I came up with three strategies for fulfilling the want operator (answering the question): use the CPS, merge the CBP with the IRS data to track industry and geographic movement, just use the IRS to track geographic movement.

I wanted to start with the CPS because I really care about how likely an individual is to move and this is the only micro (individual-level) data set I had. However, I had a few issues:

Then I thought I could somehow merge the CBP and the IRS data thinking that the CBP would help me track industry mobility and the IRS would let me track geographic mobility. It turns out that merging two aggregate data sets is difficult. I didn’t spend too much time on it, but I couldn’t figure out how to make the inflow/outflow data from the IRS as well as the previous year/current year industry employee bins to the number of people who either moved or changed industries. Perhaps if the CBP reported numbers instead of bins I could have done it, but it wasn’t obvious to me how to work with the bins.

I eventually fell back on the third option, which was to just use the IRS data and forget about changing industries. This is equivalent to assuming that a worker will never switch industries without also switching the county of primary residence. While not exactly what I was going for, this doesn’t seem like too strong of an assumption. The final statistic I report will under-estimate the total fraction of people who “move” under my definition from above.

Using the IRS data

I wrote some Python code (forthcoming as of 2017-05-23 – once I find the right home for it I will release it) that will download and clean all the IRS migration data. The code takes about 3 minutes to run and produces two files inflows.feather and outflows.feather. These files store the data in a binary format called the feather format meant to be an efficient and cross-language means of serializing tabular data.

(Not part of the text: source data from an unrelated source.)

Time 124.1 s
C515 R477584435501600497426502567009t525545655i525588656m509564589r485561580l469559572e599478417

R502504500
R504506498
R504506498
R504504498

The end result of my analysis should be a single number representing the fraction of people who move each year. In order to compute this I used the code below.

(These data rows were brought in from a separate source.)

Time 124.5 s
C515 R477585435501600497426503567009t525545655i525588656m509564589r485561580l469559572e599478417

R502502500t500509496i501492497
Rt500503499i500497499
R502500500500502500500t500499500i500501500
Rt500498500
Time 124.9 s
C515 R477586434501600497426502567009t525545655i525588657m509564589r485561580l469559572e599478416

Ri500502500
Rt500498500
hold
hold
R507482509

Breaking form from the previous posts on this site, I will interleave code and output so that it is clear what is in the data

# import libraries
import feather
import pandas as pd

# read in outflows data
outflows = feather.read_dataframe("outflows.feather")
outflows.head()
state_from county_from state_to county_to returns exemptions agi year1
0 2 13 96 0 84 173 NaN 1990
1 2 13 2 20 12 24 14.29 1990
2 2 13 58 0 21 45 25.00 1990
3 2 13 59 0 41 88 48.81 1990
4 2 13 59 9 10 16 11.90 1990
fips_cz = feather.read_dataframe("fips2cz.feather")
fips_cz[["FIPS", "County Name"]].head()
FIPS County Name
0 1001 Autauga County
1 1003 Baldwin County
2 1005 Barbour County
3 1007 Bibb County
4 1009 Blount County
# Want to change the fips column into state and county code
# pad the FIPS column with leading 0's to make sure it is 5 digits.
# then the first two are the state and last three are the county
fips_code = fips_cz.FIPS.astype(str).str.zfill(5)
fips_cz["state"] = fips_code.str[:2].astype(int)
fips_cz["county"] = fips_code.str[2:].astype(int)

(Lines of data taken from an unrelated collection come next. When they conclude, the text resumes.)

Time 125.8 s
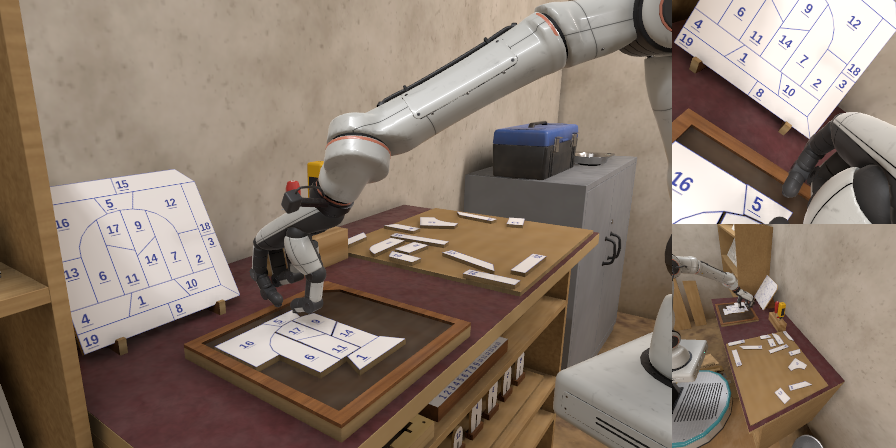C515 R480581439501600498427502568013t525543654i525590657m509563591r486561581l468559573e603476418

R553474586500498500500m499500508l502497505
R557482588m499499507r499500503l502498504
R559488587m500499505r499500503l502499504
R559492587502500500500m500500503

# also get a list of states so we can filter the inflows and outflows
# dataframes
states = fips_cz["state"].unique()
fips_cz[["FIPS", "County Name", "state", "county"]].head()
FIPS County Name state county
0 1001 Autauga County 1 1
1 1003 Baldwin County 1 3
2 1005 Barbour County 1 5
3 1007 Bibb County 1 7
4 1009 Blount County 1 9

We need to make two adjustments to the raw outflows DataFrame:

  1. We need to restrict the state_from column to be one of the US states so we don’t count things like the US itself, foreign countries, etc.
  2. Sometimes the returns column is a negative number. This is a flag that denotes the entry was suppressed for that column. The reason suppressing data is to preserve the confidentiality of individuals. The documentation says the following:

At the county level only, certain matched tax returns that represented a specified percentage of the total of any particular cell have been excluded. For example, if one return represented 75 percent of the value of a given cell, the return was suppressed from the county detail. The actual threshold percentage used cannot be released.

# restrict outflows to be flows from a state
out_states = outflows[outflows.state_from.isin(states)]

# filter out negative numbers
out_states = out_states[(out_states.returns > 0) & (out_states.exemptions > 0)]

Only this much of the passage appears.